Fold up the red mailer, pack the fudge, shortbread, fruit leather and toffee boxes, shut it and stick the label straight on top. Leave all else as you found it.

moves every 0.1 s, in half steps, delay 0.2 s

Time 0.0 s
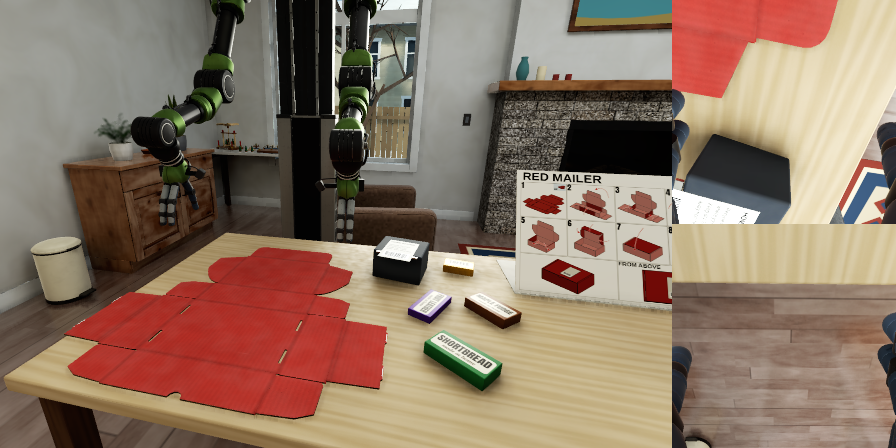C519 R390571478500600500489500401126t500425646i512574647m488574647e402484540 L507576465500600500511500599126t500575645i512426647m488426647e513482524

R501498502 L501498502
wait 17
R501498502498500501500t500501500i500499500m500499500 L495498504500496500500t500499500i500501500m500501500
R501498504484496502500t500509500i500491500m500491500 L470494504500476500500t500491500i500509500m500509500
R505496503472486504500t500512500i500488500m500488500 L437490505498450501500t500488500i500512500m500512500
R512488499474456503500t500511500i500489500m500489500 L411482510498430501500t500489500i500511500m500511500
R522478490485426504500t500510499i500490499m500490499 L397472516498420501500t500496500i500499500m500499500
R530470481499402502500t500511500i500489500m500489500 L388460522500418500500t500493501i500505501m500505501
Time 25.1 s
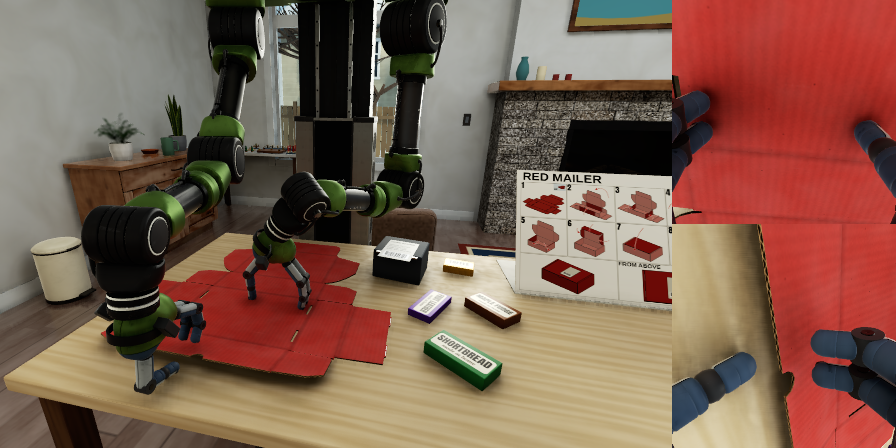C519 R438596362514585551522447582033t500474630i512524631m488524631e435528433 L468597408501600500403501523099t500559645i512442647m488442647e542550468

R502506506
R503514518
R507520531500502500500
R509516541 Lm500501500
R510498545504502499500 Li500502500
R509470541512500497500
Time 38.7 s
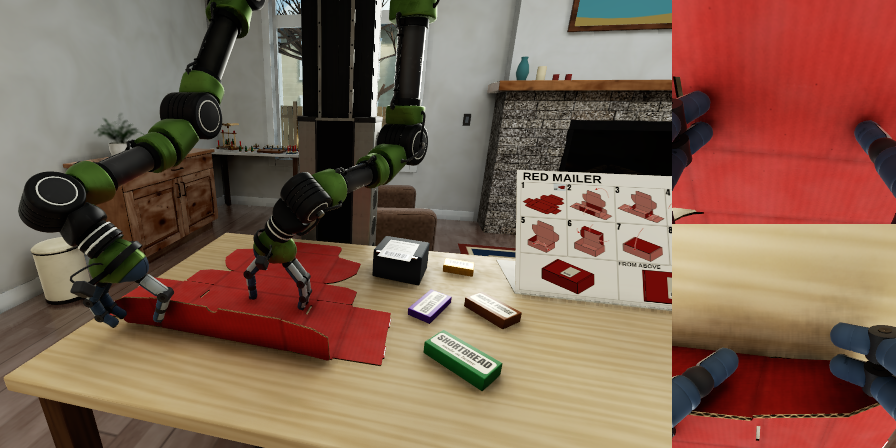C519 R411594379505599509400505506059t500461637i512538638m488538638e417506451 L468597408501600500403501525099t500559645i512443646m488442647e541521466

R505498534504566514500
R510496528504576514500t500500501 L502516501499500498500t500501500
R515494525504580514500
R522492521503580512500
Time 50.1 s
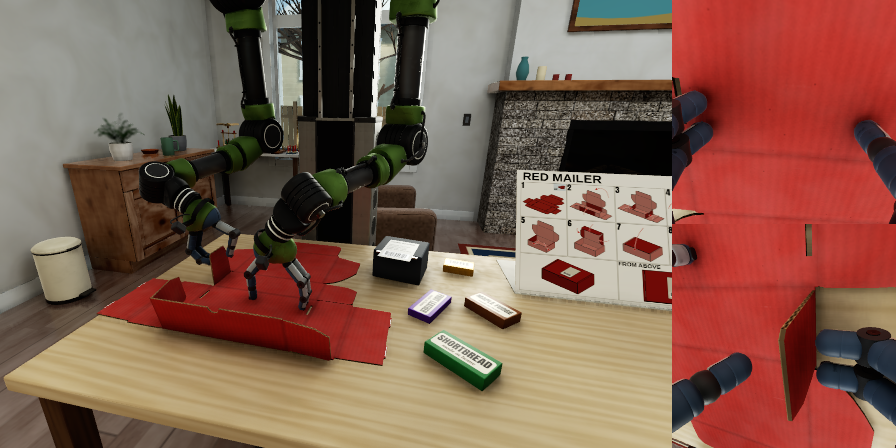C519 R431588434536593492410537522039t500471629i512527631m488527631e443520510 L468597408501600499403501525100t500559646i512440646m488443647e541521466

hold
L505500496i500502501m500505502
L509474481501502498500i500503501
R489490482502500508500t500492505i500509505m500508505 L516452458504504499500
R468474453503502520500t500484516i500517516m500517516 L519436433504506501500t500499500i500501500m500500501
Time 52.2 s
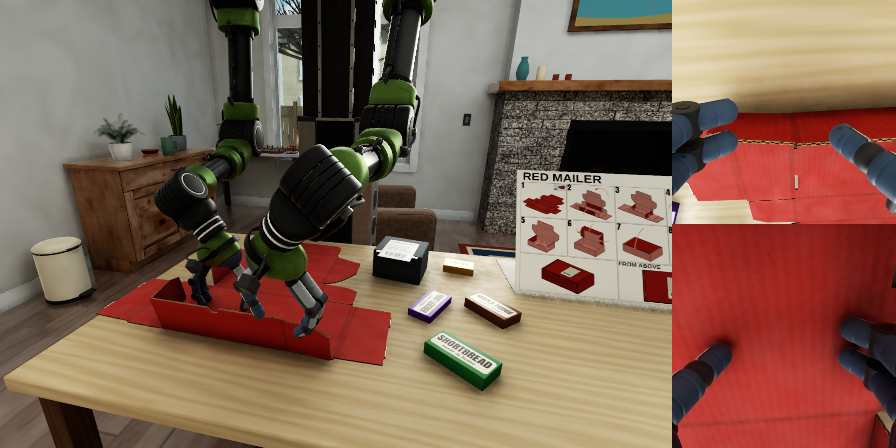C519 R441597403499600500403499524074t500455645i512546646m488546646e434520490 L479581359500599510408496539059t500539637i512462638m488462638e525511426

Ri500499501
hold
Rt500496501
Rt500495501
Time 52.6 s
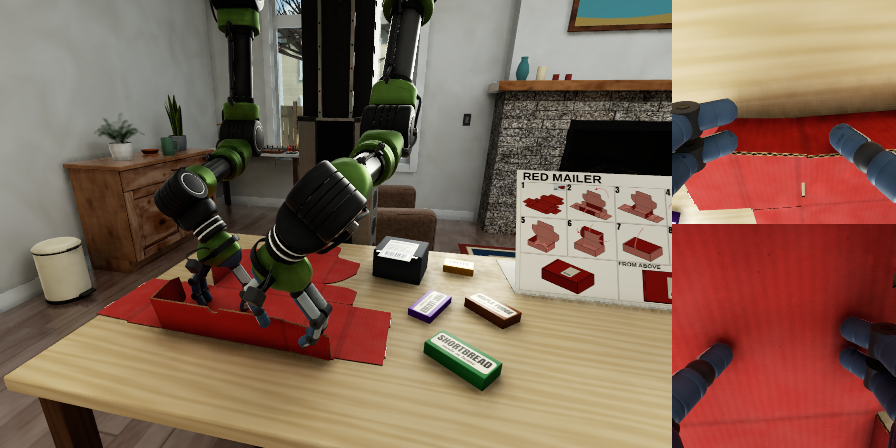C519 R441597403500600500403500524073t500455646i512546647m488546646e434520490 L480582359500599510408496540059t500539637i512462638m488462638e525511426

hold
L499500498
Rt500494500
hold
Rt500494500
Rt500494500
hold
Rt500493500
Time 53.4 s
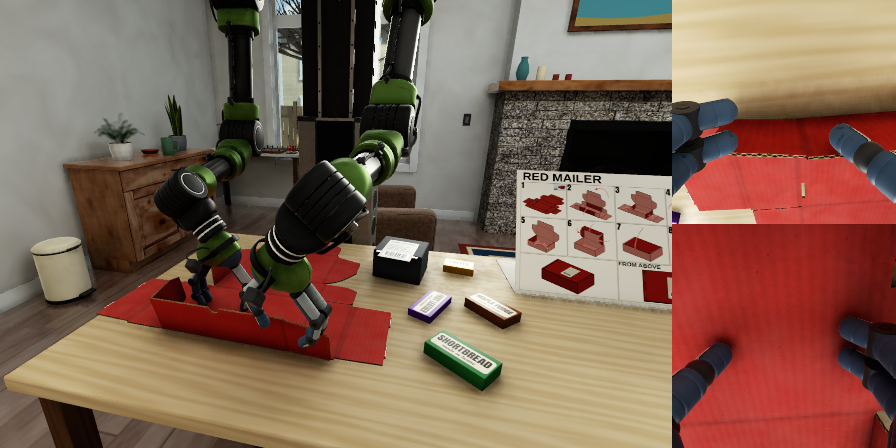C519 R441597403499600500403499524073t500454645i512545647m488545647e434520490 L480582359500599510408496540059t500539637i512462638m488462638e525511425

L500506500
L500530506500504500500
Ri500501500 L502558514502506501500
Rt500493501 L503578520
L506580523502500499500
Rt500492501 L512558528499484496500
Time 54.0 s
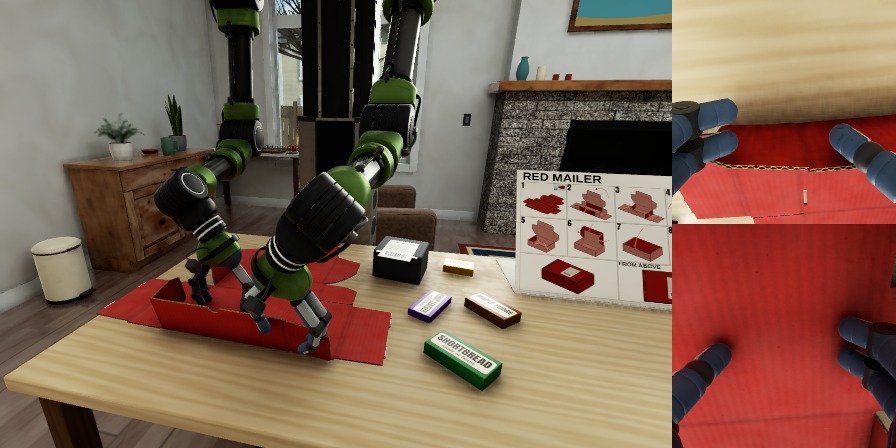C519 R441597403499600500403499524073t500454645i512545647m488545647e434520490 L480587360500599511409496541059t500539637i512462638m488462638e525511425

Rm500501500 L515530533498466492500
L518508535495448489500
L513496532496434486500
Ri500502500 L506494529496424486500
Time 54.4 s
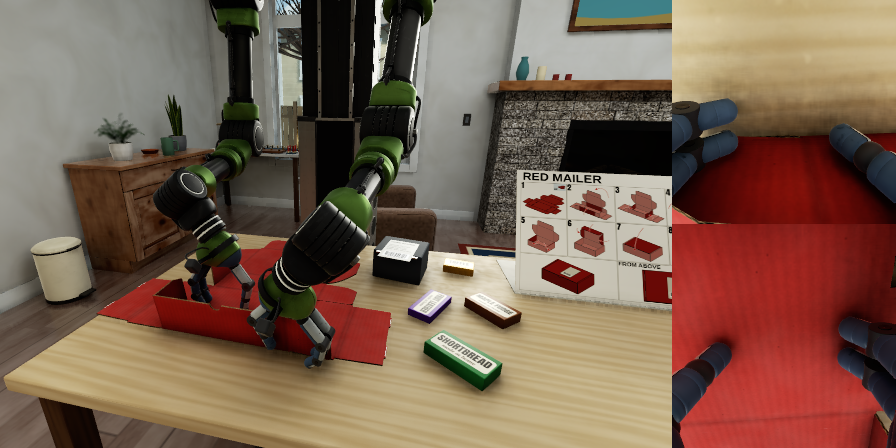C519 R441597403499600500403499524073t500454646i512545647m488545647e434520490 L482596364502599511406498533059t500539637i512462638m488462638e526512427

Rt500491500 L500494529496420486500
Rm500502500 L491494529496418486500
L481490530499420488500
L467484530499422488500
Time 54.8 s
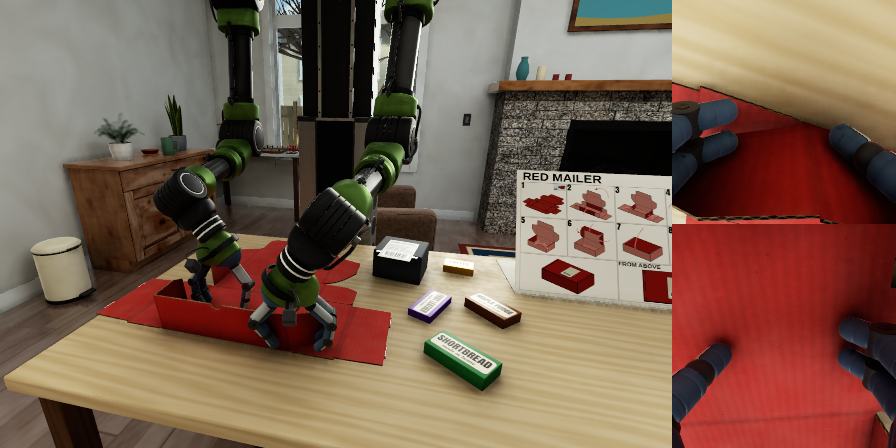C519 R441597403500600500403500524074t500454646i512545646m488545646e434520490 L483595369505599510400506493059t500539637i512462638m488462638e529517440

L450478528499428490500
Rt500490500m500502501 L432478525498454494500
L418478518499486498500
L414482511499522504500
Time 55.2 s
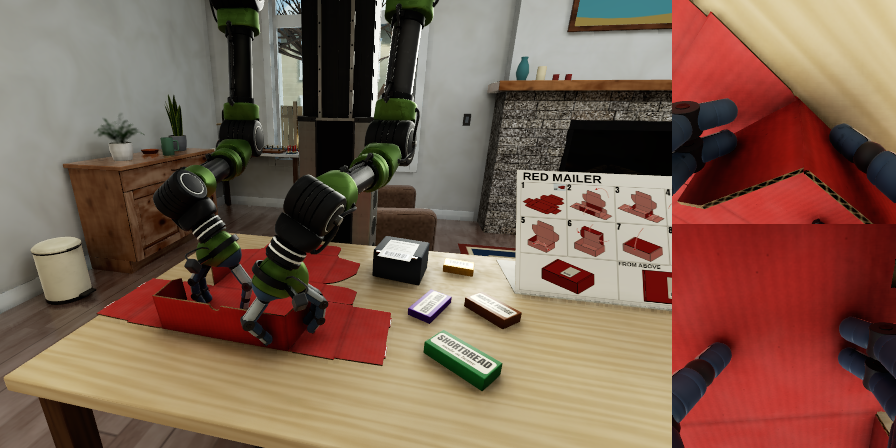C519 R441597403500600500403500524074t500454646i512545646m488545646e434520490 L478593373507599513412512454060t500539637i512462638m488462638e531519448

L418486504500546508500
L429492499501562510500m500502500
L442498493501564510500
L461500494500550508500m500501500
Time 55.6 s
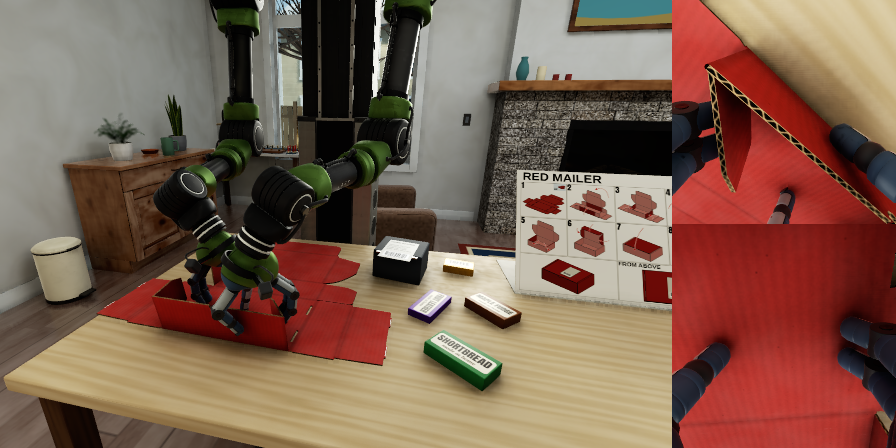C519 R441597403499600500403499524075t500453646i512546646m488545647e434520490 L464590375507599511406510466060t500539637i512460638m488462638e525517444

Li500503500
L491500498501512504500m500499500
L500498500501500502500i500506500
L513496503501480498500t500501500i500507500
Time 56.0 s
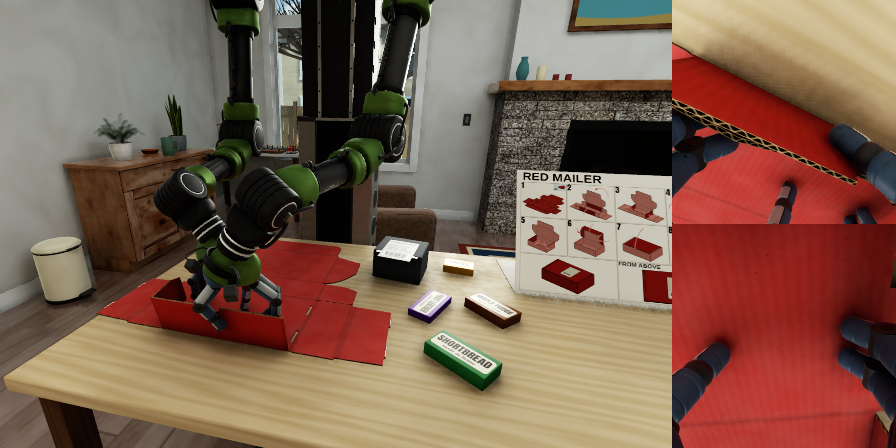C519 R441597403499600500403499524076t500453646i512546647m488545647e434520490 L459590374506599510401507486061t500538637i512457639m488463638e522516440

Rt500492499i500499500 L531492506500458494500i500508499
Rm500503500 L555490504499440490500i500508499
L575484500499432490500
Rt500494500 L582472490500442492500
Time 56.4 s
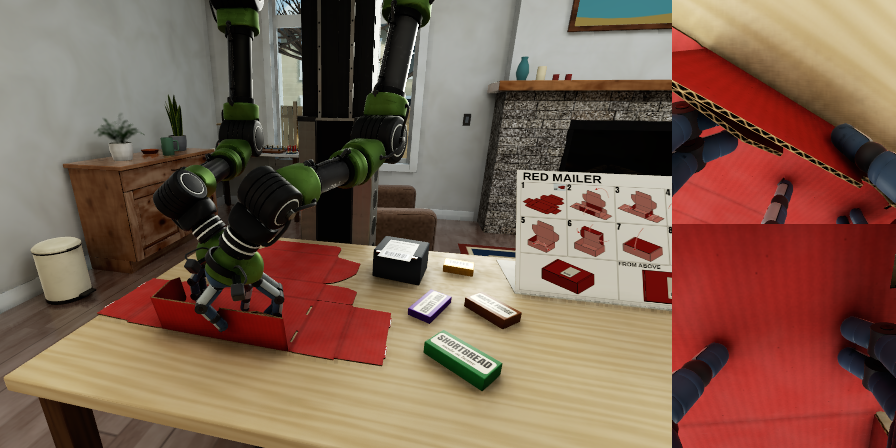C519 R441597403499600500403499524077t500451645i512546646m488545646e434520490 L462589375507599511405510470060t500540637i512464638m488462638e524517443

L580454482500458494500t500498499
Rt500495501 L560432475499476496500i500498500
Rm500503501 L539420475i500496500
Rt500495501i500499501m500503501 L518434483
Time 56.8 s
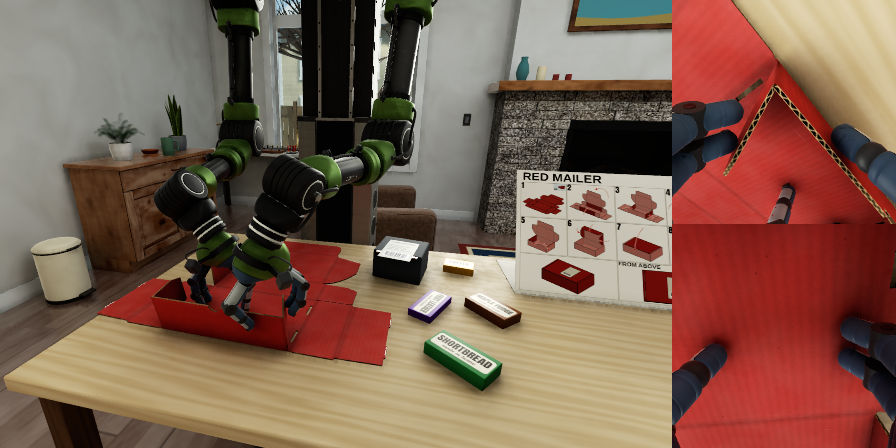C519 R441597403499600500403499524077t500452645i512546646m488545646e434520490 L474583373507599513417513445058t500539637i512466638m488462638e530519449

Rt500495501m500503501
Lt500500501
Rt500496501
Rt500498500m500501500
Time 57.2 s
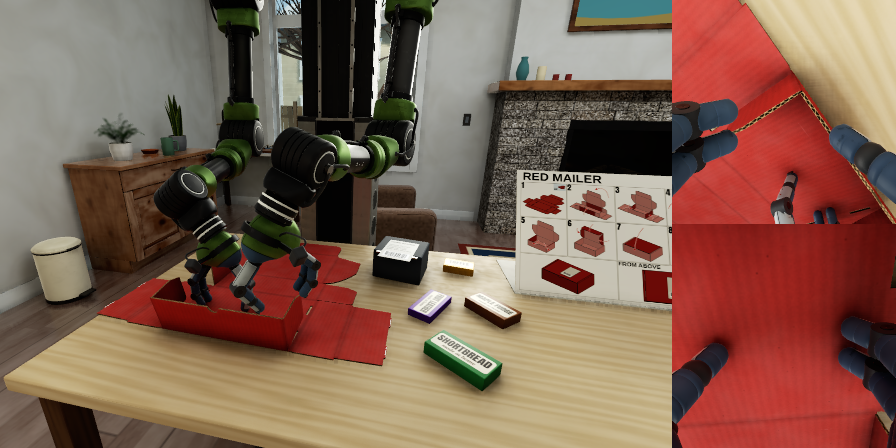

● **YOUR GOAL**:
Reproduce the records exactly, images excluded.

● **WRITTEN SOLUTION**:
Fold up the red mailer, pack the fudge, shortbread, fruit leather and toffee boxes, shut it and stick the label straight on top. Leave all else as you found it.

moves every 0.1 s, in half steps, delay 0.2 s

Time 0.0 s
C519 R390571478500600500489500401126t500425646i512574647m488574647e402484540 L507576465500600500511500599126t500575645i512426647m488426647e513482524

R501498502 L501498502
wait 17
R501498502498500501500t500501500i500499500m500499500 L495498504500496500500t500499500i500501500m500501500
R501498504484496502500t500509500i500491500m500491500 L470494504500476500500t500491500i500509500m500509500
R505496503472486504500t500512500i500488500m500488500 L437490505498450501500t500488500i500512500m500512500
R512488499474456503500t500511500i500489500m500489500 L411482510498430501500t500489500i500511500m500511500
R522478490485426504500t500510499i500490499m500490499 L397472516498420501500t500496500i500499500m500499500
R530470481499402502500t500511500i500489500m500489500 L388460522500418500500t500493501i500505501m500505501
Time 25.1 s
C519 R438596362514585551522447582033t500474630i512524631m488524631e435528433 L468597408501600500403501523099t500559645i512442647m488442647e542550468

R502506506
R503514518
R507520531500502500500
R509516541 Lm500501500
R510498545504502499500 Li500502500
R509470541512500497500
Time 38.7 s
C519 R411594379505599509400505506059t500461637i512538638m488538638e417506451 L468597408501600500403501525099t500559645i512443646m488442647e541521466

R505498534504566514500
R510496528504576514500t500500501 L502516501499500498500t500501500
R515494525504580514500
R522492521503580512500
Time 50.1 s
C519 R431588434536593492410537522039t500471629i512527631m488527631e443520510 L468597408501600499403501525100t500559646i512440646m488443647e541521466

hold
L505500496i500502501m500505502
L509474481501502498500i500503501
R489490482502500508500t500492505i500509505m500508505 L516452458504504499500
R468474453503502520500t500484516i500517516m500517516 L519436433504506501500t500499500i500501500m500500501
Time 52.2 s
C519 R441597403499600500403499524074t500455645i512546646m488546646e434520490 L479581359500599510408496539059t500539637i512462638m488462638e525511426

Ri500499501
hold
Rt500496501
Rt500495501
Time 52.6 s
C519 R441597403500600500403500524073t500455646i512546647m488546646e434520490 L480582359500599510408496540059t500539637i512462638m488462638e525511426

hold
L499500498
Rt500494500
hold
Rt500494500
Rt500494500
hold
Rt500493500
Time 53.4 s
C519 R441597403499600500403499524073t500454645i512545647m488545647e434520490 L480582359500599510408496540059t500539637i512462638m488462638e525511425

L500506500
L500530506500504500500
Ri500501500 L502558514502506501500
Rt500493501 L503578520
L506580523502500499500
Rt500492501 L512558528499484496500
Time 54.0 s
C519 R441597403499600500403499524073t500454645i512545647m488545647e434520490 L480587360500599511409496541059t500539637i512462638m488462638e525511425

Rm500501500 L515530533498466492500
L518508535495448489500
L513496532496434486500
Ri500502500 L506494529496424486500
Time 54.4 s
C519 R441597403499600500403499524073t500454646i512545647m488545647e434520490 L482596364502599511406498533059t500539637i512462638m488462638e526512427

Rt500491500 L500494529496420486500
Rm500502500 L491494529496418486500
L481490530499420488500
L467484530499422488500
Time 54.8 s
C519 R441597403500600500403500524074t500454646i512545646m488545646e434520490 L483595369505599510400506493059t500539637i512462638m488462638e529517440

L450478528499428490500
Rt500490500m500502501 L432478525498454494500
L418478518499486498500
L414482511499522504500
Time 55.2 s
C519 R441597403500600500403500524074t500454646i512545646m488545646e434520490 L478593373507599513412512454060t500539637i512462638m488462638e531519448

L418486504500546508500
L429492499501562510500m500502500
L442498493501564510500
L461500494500550508500m500501500
Time 55.6 s
C519 R441597403499600500403499524075t500453646i512546646m488545647e434520490 L464590375507599511406510466060t500539637i512460638m488462638e525517444

Li500503500
L491500498501512504500m500499500
L500498500501500502500i500506500
L513496503501480498500t500501500i500507500
Time 56.0 s
C519 R441597403499600500403499524076t500453646i512546647m488545647e434520490 L459590374506599510401507486061t500538637i512457639m488463638e522516440

Rt500492499i500499500 L531492506500458494500i500508499
Rm500503500 L555490504499440490500i500508499
L575484500499432490500
Rt500494500 L582472490500442492500
Time 56.4 s
C519 R441597403499600500403499524077t500451645i512546646m488545646e434520490 L462589375507599511405510470060t500540637i512464638m488462638e524517443

L580454482500458494500t500498499
Rt500495501 L560432475499476496500i500498500
Rm500503501 L539420475i500496500
Rt500495501i500499501m500503501 L518434483
Time 56.8 s
C519 R441597403499600500403499524077t500452645i512546646m488545646e434520490 L474583373507599513417513445058t500539637i512466638m488462638e530519449

Rt500495501m500503501
Lt500500501
Rt500496501
Rt500498500m500501500
Time 57.2 s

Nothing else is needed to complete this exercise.